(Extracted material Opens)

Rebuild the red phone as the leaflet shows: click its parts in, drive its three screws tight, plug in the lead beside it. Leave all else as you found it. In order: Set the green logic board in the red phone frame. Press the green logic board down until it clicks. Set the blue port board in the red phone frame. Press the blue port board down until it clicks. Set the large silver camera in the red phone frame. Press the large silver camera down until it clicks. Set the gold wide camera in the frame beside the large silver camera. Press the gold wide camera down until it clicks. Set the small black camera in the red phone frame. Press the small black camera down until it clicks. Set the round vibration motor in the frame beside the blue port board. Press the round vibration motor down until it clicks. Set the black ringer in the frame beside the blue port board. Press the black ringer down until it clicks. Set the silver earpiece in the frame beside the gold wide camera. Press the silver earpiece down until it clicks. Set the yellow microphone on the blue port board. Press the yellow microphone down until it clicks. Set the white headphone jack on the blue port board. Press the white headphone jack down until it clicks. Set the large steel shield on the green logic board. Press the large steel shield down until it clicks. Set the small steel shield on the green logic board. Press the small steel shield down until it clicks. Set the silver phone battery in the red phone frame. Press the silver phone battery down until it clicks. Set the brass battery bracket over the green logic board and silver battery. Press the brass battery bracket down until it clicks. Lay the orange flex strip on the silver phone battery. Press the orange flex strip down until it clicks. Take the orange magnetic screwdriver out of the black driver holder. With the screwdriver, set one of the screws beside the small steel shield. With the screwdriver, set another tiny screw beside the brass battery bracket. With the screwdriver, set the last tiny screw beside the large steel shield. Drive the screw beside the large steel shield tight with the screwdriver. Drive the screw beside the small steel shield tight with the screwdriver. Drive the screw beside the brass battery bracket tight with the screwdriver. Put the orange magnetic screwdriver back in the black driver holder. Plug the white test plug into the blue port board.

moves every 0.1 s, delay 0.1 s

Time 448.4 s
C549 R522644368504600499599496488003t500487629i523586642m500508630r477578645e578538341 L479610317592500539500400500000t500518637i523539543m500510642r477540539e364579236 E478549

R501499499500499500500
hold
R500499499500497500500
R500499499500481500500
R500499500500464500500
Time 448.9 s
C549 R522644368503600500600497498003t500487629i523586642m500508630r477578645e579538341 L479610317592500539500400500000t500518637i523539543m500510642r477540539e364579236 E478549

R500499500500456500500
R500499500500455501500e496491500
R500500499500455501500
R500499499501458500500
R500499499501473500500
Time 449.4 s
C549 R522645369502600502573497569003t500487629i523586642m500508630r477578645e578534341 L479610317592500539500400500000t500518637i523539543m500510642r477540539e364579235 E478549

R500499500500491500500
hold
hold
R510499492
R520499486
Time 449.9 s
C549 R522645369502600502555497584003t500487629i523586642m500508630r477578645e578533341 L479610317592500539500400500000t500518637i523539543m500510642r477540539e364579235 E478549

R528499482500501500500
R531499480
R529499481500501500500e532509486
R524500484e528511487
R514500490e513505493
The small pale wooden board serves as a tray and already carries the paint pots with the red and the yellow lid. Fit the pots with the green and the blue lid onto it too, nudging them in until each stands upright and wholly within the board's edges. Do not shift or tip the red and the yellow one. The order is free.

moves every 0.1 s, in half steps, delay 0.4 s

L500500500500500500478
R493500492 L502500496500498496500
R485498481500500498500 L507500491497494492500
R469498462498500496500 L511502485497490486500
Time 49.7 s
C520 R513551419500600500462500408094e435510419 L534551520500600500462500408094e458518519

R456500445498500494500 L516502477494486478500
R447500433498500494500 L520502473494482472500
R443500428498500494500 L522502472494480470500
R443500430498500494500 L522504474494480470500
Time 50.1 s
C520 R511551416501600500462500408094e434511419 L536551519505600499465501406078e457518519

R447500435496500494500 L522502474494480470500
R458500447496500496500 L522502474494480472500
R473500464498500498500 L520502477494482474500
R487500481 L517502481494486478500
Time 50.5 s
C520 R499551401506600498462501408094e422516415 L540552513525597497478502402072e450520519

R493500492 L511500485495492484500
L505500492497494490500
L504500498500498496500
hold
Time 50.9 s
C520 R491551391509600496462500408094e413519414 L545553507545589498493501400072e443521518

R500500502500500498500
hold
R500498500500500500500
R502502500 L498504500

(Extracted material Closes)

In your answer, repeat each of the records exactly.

Rebuild the red phone as the leaflet shows: click its parts in, drive its three screws tight, plug in the lead beside it. Leave all else as you found it. In order: Set the green logic board in the red phone frame. Press the green logic board down until it clicks. Set the blue port board in the red phone frame. Press the blue port board down until it clicks. Set the large silver camera in the red phone frame. Press the large silver camera down until it clicks. Set the gold wide camera in the frame beside the large silver camera. Press the gold wide camera down until it clicks. Set the small black camera in the red phone frame. Press the small black camera down until it clicks. Set the round vibration motor in the frame beside the blue port board. Press the round vibration motor down until it clicks. Set the black ringer in the frame beside the blue port board. Press the black ringer down until it clicks. Set the silver earpiece in the frame beside the gold wide camera. Press the silver earpiece down until it clicks. Set the yellow microphone on the blue port board. Press the yellow microphone down until it clicks. Set the white headphone jack on the blue port board. Press the white headphone jack down until it clicks. Set the large steel shield on the green logic board. Press the large steel shield down until it clicks. Set the small steel shield on the green logic board. Press the small steel shield down until it clicks. Set the silver phone battery in the red phone frame. Press the silver phone battery down until it clicks. Set the brass battery bracket over the green logic board and silver battery. Press the brass battery bracket down until it clicks. Lay the orange flex strip on the silver phone battery. Press the orange flex strip down until it clicks. Take the orange magnetic screwdriver out of the black driver holder. With the screwdriver, set one of the screws beside the small steel shield. With the screwdriver, set another tiny screw beside the brass battery bracket. With the screwdriver, set the last tiny screw beside the large steel shield. Drive the screw beside the large steel shield tight with the screwdriver. Drive the screw beside the small steel shield tight with the screwdriver. Drive the screw beside the brass battery bracket tight with the screwdriver. Put the orange magnetic screwdriver back in the black driver holder. Plug the white test plug into the blue port board.

moves every 0.1 s, delay 0.1 s

Time 448.4 s
C549 R522644368504600499599496488003t500487629i523586642m500508630r477578645e578538341 L479610317592500539500400500000t500518637i523539543m500510642r477540539e364579236 E478549

R501499499500499500500
hold
R500499499500497500500
R500499499500481500500
R500499500500464500500
Time 448.9 s
C549 R522644368503600500600497498003t500487629i523586642m500508630r477578645e579538341 L479610317592500539500400500000t500518637i523539543m500510642r477540539e364579236 E478549

R500499500500456500500
R500499500500455501500e496491500
R500500499500455501500
R500499499501458500500
R500499499501473500500
Time 449.4 s
C549 R522645369502600502573497569003t500487629i523586642m500508630r477578645e578534341 L479610317592500539500400500000t500518637i523539543m500510642r477540539e364579235 E478549

R500499500500491500500
hold
hold
R510499492
R520499486
Time 449.9 s
C549 R522645369502600502555497584003t500487629i523586642m500508630r477578645e578533341 L479610317592500539500400500000t500518637i523539543m500510642r477540539e364579235 E478549

R528499482500501500500
R531499480
R529499481500501500500e532509486
R524500484e528511487
R514500490e513505493
The small pale wooden board serves as a tray and already carries the paint pots with the red and the yellow lid. Fit the pots with the green and the blue lid onto it too, nudging them in until each stands upright and wholly within the board's edges. Do not shift or tip the red and the yellow one. The order is free.

moves every 0.1 s, in half steps, delay 0.4 s

L500500500500500500478
R493500492 L502500496500498496500
R485498481500500498500 L507500491497494492500
R469498462498500496500 L511502485497490486500
Time 49.7 s
C520 R513551419500600500462500408094e435510419 L534551520500600500462500408094e458518519

R456500445498500494500 L516502477494486478500
R447500433498500494500 L520502473494482472500
R443500428498500494500 L522502472494480470500
R443500430498500494500 L522504474494480470500
Time 50.1 s
C520 R511551416501600500462500408094e434511419 L536551519505600499465501406078e457518519

R447500435496500494500 L522502474494480470500
R458500447496500496500 L522502474494480472500
R473500464498500498500 L520502477494482474500
R487500481 L517502481494486478500
Time 50.5 s
C520 R499551401506600498462501408094e422516415 L540552513525597497478502402072e450520519

R493500492 L511500485495492484500
L505500492497494490500
L504500498500498496500
hold
Time 50.9 s
C520 R491551391509600496462500408094e413519414 L545553507545589498493501400072e443521518

R500500502500500498500
hold
R500498500500500500500
R502502500 L498504500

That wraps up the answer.